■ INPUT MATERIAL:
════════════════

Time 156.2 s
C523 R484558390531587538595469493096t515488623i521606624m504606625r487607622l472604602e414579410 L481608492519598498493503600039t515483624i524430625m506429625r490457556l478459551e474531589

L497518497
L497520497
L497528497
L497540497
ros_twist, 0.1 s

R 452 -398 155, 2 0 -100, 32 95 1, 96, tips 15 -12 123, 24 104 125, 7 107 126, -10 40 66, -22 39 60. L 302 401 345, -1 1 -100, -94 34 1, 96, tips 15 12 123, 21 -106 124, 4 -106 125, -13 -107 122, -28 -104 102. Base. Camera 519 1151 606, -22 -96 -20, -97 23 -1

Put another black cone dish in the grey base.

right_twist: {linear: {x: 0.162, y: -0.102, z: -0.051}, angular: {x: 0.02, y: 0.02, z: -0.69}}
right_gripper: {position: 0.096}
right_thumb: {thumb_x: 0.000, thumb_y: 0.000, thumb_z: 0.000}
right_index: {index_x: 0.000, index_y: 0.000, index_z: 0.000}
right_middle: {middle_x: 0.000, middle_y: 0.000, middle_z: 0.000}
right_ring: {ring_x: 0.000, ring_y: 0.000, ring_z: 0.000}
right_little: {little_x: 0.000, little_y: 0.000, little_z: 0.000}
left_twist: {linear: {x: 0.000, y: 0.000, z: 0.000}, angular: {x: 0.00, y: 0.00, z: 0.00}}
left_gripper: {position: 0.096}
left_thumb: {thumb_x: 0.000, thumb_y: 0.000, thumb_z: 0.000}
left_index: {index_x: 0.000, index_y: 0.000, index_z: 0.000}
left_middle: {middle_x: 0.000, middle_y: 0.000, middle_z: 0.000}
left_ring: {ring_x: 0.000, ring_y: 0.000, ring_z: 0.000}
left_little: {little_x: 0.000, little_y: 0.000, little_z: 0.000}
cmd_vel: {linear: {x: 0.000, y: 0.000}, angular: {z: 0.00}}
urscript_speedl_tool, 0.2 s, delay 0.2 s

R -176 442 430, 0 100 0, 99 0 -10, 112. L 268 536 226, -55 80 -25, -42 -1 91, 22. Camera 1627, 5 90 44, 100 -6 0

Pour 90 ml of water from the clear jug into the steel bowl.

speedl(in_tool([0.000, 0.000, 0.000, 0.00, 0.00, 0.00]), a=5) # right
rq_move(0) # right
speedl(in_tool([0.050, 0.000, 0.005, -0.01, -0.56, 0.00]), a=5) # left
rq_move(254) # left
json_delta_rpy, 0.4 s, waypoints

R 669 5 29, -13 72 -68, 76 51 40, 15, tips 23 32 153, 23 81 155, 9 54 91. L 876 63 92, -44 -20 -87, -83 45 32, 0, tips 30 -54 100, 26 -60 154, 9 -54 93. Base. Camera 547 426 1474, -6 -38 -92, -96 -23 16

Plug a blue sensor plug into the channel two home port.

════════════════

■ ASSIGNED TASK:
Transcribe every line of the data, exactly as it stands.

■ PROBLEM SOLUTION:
Time 156.2 s
C523 R484558390531587538595469493096t515488623i521606624m504606625r487607622l472604602e414579410 L481608492519598498493503600039t515483624i524430625m506429625r490457556l478459551e474531589

L497518497
L497520497
L497528497
L497540497
ros_twist, 0.1 s

R 452 -398 155, 2 0 -100, 32 95 1, 96, tips 15 -12 123, 24 104 125, 7 107 126, -10 40 66, -22 39 60. L 302 401 345, -1 1 -100, -94 34 1, 96, tips 15 12 123, 21 -106 124, 4 -106 125, -13 -107 122, -28 -104 102. Base. Camera 519 1151 606, -22 -96 -20, -97 23 -1

Put another black cone dish in the grey base.

right_twist: {linear: {x: 0.162, y: -0.102, z: -0.051}, angular: {x: 0.02, y: 0.02, z: -0.69}}
right_gripper: {position: 0.096}
right_thumb: {thumb_x: 0.000, thumb_y: 0.000, thumb_z: 0.000}
right_index: {index_x: 0.000, index_y: 0.000, index_z: 0.000}
right_middle: {middle_x: 0.000, middle_y: 0.000, middle_z: 0.000}
right_ring: {ring_x: 0.000, ring_y: 0.000, ring_z: 0.000}
right_little: {little_x: 0.000, little_y: 0.000, little_z: 0.000}
left_twist: {linear: {x: 0.000, y: 0.000, z: 0.000}, angular: {x: 0.00, y: 0.00, z: 0.00}}
left_gripper: {position: 0.096}
left_thumb: {thumb_x: 0.000, thumb_y: 0.000, thumb_z: 0.000}
left_index: {index_x: 0.000, index_y: 0.000, index_z: 0.000}
left_middle: {middle_x: 0.000, middle_y: 0.000, middle_z: 0.000}
left_ring: {ring_x: 0.000, ring_y: 0.000, ring_z: 0.000}
left_little: {little_x: 0.000, little_y: 0.000, little_z: 0.000}
cmd_vel: {linear: {x: 0.000, y: 0.000}, angular: {z: 0.00}}
urscript_speedl_tool, 0.2 s, delay 0.2 s

R -176 442 430, 0 100 0, 99 0 -10, 112. L 268 536 226, -55 80 -25, -42 -1 91, 22. Camera 1627, 5 90 44, 100 -6 0

Pour 90 ml of water from the clear jug into the steel bowl.

speedl(in_tool([0.000, 0.000, 0.000, 0.00, 0.00, 0.00]), a=5) # right
rq_move(0) # right
speedl(in_tool([0.050, 0.000, 0.005, -0.01, -0.56, 0.00]), a=5) # left
rq_move(254) # left
json_delta_rpy, 0.4 s, waypoints

R 669 5 29, -13 72 -68, 76 51 40, 15, tips 23 32 153, 23 81 155, 9 54 91. L 876 63 92, -44 -20 -87, -83 45 32, 0, tips 30 -54 100, 26 -60 154, 9 -54 93. Base. Camera 547 426 1474, -6 -38 -92, -96 -23 16

Plug a blue sensor plug into the channel two home port.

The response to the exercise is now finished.